Все мне в радость: березы с грачиными гнездами, лужи, лес, перепаханная копытами коров тропка, и земляника в траве, и бряканье ботал из-за хвойной стены.

Ей-ей, вызрела земляника в зеленом куточке на пригревине! Одна ягода в рот, другая, красная, сочная, — в горсть. Маме принесу, пусть порадуется ягодке-первинке.

Наклонилась, собираю землянику. Мох белый, боровой. Гвоздика алая. Кузнечики стрекочут. Воздух в куточке лесном застоялся — густой, медовый. От хвои сосен воздух зелен, сдобрен запахами смолы, муравейников. Чуть-чуть горчит в нем душок сомлевшей на солнце травы, чуть-чуть он влажен, но в самую меру… Хорошо-то как! Жить на свете хорошо: каждый бы цветик поцеловала.

Расклонилась я спине дать отдохнуть — на-ко, Федька! Подкараулил гимназистку, лягуш у него, поди, в подоле-то рубахи…

Наверное, я ойкнула. Федя поднял голову.

Ревьмя ревет Ноготь-Коготь — это ли не диво? Сидит под кустом и плачет.

— Что уставилась? Ступай, куда идешь.

Ломает он прутик: отломит от прутика и за плечо бросит. Отломит и бросит.

— На тятю извещенье…

— Убит! — ахнула я.

Федя не мог слова вымолвить, только вздохнул судорожно.

Мой отец дружил с Фединым отцом. По-соседски. Оттого, я думаю, мне имечко Федосья и досталось. Тоже по-соседски, раз мы ровесники с Федей. Отец говаривал Фединому батьке: «Оба мы Достоваловы, тезка, оба Григории. У тебя Федька — парень, у меня Федька — девка. Соха да борона, подойник да пресница».

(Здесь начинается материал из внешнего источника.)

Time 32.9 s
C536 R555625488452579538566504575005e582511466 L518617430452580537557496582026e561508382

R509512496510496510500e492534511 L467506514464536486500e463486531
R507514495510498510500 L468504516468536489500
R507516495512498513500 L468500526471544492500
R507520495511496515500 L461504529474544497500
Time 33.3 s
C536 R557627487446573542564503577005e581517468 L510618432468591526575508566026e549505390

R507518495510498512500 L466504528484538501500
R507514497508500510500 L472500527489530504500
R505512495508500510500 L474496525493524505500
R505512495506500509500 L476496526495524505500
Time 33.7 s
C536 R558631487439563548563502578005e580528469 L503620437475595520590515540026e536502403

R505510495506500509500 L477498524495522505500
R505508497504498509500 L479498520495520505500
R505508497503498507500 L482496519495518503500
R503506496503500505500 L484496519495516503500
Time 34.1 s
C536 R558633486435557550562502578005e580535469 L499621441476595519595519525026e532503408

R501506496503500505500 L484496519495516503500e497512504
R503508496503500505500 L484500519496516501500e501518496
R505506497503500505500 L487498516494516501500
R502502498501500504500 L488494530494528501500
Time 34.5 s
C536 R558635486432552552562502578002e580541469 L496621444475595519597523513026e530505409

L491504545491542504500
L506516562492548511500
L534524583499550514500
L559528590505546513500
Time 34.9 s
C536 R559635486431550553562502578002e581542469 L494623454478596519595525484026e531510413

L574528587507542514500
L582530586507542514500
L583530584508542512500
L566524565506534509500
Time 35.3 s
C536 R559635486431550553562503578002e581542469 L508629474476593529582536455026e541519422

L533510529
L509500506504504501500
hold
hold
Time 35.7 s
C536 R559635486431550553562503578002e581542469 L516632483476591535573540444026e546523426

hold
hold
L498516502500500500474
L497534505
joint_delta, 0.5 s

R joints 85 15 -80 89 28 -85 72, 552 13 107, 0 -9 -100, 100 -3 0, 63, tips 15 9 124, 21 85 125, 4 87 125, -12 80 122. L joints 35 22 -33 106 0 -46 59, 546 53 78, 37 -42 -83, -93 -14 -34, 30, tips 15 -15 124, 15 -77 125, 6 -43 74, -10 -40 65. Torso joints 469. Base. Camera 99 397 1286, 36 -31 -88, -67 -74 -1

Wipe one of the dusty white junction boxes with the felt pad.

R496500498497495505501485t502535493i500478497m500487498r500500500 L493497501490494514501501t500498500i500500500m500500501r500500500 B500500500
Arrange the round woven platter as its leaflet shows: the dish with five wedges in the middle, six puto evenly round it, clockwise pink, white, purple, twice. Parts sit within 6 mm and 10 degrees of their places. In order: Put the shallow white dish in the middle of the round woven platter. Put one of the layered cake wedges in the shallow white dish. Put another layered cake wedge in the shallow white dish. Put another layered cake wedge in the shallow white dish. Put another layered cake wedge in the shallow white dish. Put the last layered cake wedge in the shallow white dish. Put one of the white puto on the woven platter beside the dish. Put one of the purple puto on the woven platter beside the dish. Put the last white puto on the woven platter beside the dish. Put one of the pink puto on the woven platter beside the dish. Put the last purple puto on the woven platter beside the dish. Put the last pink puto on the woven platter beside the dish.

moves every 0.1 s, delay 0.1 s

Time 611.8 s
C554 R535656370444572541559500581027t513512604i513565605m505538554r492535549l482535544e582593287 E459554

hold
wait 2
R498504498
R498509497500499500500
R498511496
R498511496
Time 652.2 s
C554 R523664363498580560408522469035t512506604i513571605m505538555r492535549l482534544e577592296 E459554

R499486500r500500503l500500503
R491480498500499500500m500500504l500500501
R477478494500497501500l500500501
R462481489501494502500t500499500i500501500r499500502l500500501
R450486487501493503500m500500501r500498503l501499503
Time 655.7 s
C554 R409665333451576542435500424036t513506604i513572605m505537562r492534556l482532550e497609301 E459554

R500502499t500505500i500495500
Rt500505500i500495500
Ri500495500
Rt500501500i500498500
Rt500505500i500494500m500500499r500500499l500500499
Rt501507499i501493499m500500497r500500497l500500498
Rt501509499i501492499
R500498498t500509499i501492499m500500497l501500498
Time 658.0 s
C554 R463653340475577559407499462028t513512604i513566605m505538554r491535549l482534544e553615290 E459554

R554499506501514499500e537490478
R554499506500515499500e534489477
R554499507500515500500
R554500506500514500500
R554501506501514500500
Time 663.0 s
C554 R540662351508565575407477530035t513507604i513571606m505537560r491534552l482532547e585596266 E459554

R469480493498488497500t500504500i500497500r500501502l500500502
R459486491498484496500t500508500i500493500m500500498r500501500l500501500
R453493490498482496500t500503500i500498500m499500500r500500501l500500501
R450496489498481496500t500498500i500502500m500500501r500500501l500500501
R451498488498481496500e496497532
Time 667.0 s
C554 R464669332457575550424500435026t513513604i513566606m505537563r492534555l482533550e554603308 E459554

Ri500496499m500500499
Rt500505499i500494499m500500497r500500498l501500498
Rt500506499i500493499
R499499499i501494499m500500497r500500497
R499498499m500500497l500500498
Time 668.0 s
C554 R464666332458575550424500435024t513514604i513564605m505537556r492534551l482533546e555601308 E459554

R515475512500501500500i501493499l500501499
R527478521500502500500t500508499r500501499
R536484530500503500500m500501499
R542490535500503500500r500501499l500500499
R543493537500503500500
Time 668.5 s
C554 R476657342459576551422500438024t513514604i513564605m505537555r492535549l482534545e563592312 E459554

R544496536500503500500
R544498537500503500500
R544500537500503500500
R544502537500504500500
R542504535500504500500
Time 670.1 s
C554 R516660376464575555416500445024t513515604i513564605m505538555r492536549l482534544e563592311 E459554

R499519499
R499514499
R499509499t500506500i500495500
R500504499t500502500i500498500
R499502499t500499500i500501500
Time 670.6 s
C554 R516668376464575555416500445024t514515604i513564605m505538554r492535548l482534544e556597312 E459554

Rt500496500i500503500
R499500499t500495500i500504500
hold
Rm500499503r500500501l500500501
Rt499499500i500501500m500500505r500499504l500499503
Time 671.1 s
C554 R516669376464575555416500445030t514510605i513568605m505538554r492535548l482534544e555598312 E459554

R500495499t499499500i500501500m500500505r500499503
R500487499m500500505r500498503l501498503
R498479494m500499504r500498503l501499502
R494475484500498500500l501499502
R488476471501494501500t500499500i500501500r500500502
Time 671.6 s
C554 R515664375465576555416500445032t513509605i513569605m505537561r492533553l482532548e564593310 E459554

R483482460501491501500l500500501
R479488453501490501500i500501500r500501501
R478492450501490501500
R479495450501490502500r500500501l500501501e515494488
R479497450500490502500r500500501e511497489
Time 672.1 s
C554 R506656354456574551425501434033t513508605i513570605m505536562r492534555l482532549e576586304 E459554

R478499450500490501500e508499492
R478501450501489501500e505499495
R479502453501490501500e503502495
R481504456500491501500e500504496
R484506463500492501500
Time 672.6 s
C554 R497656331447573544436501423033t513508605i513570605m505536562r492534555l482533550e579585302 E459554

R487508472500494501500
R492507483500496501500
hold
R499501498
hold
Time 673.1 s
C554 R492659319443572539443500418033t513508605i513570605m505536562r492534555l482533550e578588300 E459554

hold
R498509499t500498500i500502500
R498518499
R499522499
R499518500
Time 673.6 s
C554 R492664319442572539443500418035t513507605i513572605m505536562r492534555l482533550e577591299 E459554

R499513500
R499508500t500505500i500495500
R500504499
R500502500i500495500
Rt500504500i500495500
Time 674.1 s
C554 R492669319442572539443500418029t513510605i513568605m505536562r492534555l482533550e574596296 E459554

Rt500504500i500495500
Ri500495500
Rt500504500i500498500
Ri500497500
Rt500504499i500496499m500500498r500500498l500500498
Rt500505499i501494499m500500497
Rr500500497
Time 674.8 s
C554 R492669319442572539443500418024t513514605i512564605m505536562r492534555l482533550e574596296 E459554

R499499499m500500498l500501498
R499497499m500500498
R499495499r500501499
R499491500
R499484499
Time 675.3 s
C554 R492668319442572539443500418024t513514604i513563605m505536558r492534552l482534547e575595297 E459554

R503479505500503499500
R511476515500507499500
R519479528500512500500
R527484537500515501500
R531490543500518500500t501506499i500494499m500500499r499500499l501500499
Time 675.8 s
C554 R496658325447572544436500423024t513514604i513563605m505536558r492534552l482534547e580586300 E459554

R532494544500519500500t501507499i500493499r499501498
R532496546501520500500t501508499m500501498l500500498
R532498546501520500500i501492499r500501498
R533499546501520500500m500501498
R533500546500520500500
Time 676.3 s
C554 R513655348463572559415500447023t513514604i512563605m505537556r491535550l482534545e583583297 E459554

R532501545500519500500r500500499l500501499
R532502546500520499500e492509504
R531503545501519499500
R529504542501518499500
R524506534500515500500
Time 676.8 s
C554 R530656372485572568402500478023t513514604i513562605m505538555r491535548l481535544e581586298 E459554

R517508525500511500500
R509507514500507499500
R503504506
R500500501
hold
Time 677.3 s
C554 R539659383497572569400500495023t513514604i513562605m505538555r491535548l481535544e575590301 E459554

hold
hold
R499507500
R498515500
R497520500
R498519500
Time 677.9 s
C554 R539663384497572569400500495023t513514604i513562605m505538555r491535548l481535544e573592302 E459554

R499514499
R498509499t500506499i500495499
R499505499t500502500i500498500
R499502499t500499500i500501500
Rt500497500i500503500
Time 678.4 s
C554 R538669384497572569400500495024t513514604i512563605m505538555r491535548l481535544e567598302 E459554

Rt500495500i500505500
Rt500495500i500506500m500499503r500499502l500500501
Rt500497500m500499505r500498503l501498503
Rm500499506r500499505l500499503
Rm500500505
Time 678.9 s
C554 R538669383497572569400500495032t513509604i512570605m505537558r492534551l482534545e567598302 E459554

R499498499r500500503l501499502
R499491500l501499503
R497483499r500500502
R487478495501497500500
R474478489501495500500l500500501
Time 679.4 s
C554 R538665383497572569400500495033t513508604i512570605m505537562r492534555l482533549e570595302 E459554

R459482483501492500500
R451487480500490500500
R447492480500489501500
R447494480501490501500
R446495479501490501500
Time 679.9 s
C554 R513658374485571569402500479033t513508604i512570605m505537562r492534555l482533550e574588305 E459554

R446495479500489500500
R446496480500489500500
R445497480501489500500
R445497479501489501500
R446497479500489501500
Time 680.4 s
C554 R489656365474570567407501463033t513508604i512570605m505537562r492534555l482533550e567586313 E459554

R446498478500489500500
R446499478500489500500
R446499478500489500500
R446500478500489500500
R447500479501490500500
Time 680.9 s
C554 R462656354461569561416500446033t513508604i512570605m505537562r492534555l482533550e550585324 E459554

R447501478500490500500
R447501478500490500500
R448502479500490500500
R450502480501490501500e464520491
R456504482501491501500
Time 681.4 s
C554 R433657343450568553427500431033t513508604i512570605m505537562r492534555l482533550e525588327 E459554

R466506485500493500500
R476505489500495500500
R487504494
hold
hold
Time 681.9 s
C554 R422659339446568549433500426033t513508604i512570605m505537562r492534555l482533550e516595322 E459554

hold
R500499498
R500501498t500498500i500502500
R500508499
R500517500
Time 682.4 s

Лихое известие пришло на отца Феди. На кого будет следующее?

— На, Федя, — протянула я ягоды на ладони, в горле щипало. — Очень зрелые. Ты поешь, поешь, Федя.

— Не-а…

Он не стыдился слез и тем самым доверялся мне, Федька, дергавший меня за косы, пугавший лягушками из подола. Житья ведь не давал. Когда и поколачивал, случалось, но с этой минуты он вдруг стал такой свой, что его горе — мое горе, моя боль — его боль. И это уже навсегда, и ничего не нужно объяснять.